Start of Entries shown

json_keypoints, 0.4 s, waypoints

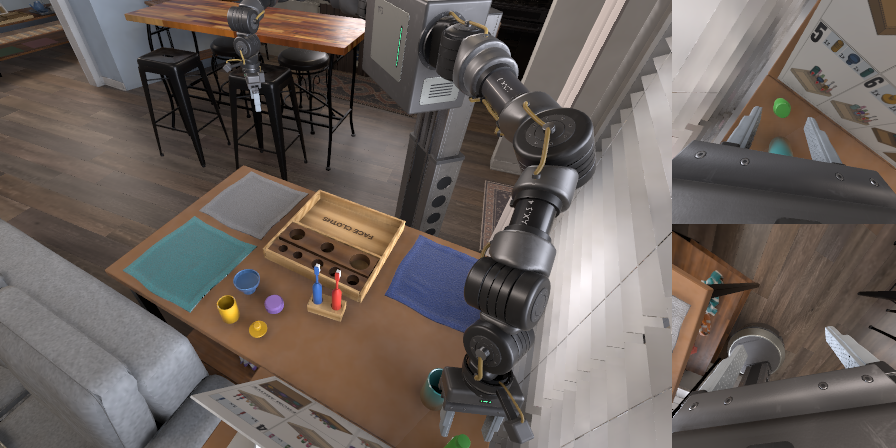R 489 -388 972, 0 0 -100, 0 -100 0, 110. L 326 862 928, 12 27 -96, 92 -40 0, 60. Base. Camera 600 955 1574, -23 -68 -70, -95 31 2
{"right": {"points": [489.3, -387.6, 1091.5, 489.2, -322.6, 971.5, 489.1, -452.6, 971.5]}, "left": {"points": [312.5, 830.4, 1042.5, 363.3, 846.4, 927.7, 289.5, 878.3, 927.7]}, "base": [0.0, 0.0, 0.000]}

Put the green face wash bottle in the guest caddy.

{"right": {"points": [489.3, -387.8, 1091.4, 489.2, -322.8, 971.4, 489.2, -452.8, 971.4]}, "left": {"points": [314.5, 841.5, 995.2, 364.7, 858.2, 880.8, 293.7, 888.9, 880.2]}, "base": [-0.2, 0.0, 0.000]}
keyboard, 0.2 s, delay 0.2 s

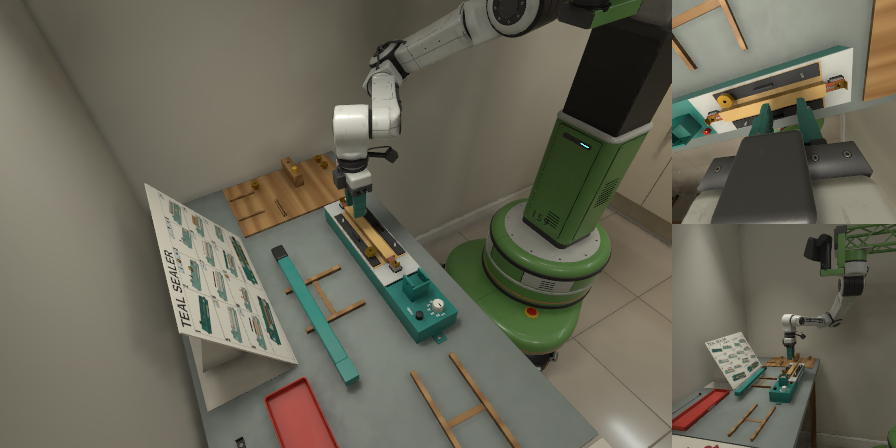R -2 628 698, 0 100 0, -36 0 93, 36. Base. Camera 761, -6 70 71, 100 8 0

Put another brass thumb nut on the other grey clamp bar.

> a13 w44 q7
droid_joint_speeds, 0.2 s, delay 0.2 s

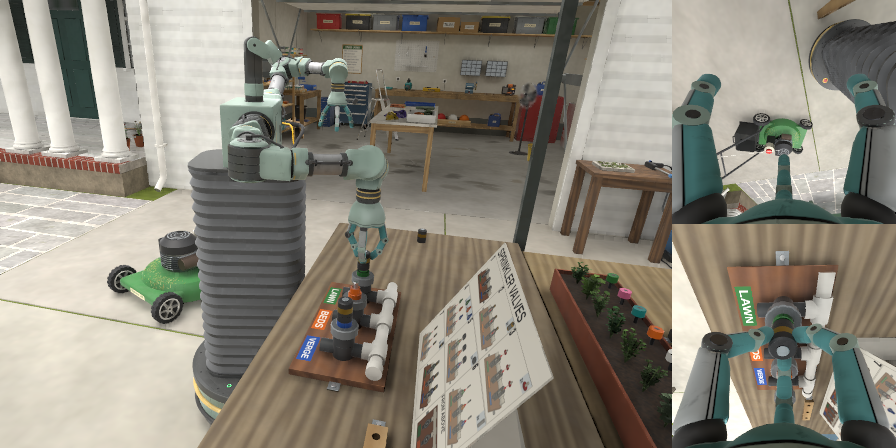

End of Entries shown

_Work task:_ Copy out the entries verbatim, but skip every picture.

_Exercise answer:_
json_keypoints, 0.4 s, waypoints

R 489 -388 972, 0 0 -100, 0 -100 0, 110. L 326 862 928, 12 27 -96, 92 -40 0, 60. Base. Camera 600 955 1574, -23 -68 -70, -95 31 2
{"right": {"points": [489.3, -387.6, 1091.5, 489.2, -322.6, 971.5, 489.1, -452.6, 971.5]}, "left": {"points": [312.5, 830.4, 1042.5, 363.3, 846.4, 927.7, 289.5, 878.3, 927.7]}, "base": [0.0, 0.0, 0.000]}

Put the green face wash bottle in the guest caddy.

{"right": {"points": [489.3, -387.8, 1091.4, 489.2, -322.8, 971.4, 489.2, -452.8, 971.4]}, "left": {"points": [314.5, 841.5, 995.2, 364.7, 858.2, 880.8, 293.7, 888.9, 880.2]}, "base": [-0.2, 0.0, 0.000]}
keyboard, 0.2 s, delay 0.2 s

R -2 628 698, 0 100 0, -36 0 93, 36. Base. Camera 761, -6 70 71, 100 8 0

Put another brass thumb nut on the other grey clamp bar.

> a13 w44 q7
droid_joint_speeds, 0.2 s, delay 0.2 s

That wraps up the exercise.